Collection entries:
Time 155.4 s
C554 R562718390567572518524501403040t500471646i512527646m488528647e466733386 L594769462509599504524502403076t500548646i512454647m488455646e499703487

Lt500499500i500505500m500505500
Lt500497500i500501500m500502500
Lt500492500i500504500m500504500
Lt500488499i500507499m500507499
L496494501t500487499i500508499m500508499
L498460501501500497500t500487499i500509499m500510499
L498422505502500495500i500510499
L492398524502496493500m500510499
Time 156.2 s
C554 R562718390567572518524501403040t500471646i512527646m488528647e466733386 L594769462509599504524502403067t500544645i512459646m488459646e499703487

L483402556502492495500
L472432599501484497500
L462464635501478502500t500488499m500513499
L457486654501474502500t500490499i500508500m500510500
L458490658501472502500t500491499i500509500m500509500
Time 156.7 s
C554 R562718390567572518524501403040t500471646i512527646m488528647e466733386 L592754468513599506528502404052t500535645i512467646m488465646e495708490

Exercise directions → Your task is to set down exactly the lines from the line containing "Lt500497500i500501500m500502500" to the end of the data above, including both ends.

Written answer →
Lt500497500i500501500m500502500
Lt500492500i500504500m500504500
Lt500488499i500507499m500507499
L496494501t500487499i500508499m500508499
L498460501501500497500t500487499i500509499m500510499
L498422505502500495500i500510499
L492398524502496493500m500510499
Time 156.2 s
C554 R562718390567572518524501403040t500471646i512527646m488528647e466733386 L594769462509599504524502403067t500544645i512459646m488459646e499703487

L483402556502492495500
L472432599501484497500
L462464635501478502500t500488499m500513499
L457486654501474502500t500490499i500508500m500510500
L458490658501472502500t500491499i500509500m500509500
Time 156.7 s
C554 R562718390567572518524501403040t500471646i512527646m488528647e466733386 L592754468513599506528502404052t500535645i512467646m488465646e495708490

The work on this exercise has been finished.